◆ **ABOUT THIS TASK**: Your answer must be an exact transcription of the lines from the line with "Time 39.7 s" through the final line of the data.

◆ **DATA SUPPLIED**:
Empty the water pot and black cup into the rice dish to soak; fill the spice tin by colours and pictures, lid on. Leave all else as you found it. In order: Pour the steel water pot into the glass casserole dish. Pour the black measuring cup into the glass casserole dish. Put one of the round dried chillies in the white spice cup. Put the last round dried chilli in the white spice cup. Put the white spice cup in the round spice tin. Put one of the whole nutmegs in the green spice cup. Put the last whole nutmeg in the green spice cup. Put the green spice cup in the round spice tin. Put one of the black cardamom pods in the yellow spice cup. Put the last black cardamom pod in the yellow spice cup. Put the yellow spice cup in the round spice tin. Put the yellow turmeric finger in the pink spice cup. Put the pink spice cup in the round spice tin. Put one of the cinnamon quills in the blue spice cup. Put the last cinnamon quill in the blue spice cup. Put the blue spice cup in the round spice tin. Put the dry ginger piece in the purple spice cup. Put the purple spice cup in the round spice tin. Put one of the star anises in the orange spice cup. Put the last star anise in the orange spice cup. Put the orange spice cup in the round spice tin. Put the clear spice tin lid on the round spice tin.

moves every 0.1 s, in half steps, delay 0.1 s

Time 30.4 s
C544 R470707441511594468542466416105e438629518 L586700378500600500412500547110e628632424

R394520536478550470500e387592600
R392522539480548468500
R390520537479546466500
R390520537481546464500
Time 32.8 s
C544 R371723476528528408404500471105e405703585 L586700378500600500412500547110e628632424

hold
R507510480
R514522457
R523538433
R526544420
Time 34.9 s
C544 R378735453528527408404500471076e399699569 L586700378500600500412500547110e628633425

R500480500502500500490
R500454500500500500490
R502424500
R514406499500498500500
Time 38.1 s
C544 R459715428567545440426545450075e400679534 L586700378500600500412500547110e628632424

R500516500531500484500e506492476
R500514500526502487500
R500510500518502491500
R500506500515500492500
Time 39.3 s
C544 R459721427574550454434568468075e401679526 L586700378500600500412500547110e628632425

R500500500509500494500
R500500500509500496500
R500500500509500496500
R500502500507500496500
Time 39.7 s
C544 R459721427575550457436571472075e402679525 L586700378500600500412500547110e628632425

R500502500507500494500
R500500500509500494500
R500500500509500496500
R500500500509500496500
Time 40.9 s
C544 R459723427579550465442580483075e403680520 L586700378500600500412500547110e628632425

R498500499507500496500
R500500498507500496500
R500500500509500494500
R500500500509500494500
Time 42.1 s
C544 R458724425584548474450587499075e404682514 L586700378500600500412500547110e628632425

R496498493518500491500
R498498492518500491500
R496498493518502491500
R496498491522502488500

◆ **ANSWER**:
Time 39.7 s
C544 R459721427575550457436571472075e402679525 L586700378500600500412500547110e628632425

R500502500507500494500
R500500500509500494500
R500500500509500496500
R500500500509500496500
Time 40.9 s
C544 R459723427579550465442580483075e403680520 L586700378500600500412500547110e628632425

R498500499507500496500
R500500498507500496500
R500500500509500494500
R500500500509500494500
Time 42.1 s
C544 R458724425584548474450587499075e404682514 L586700378500600500412500547110e628632425

R496498493518500491500
R498498492518500491500
R496498493518502491500
R496498491522502488500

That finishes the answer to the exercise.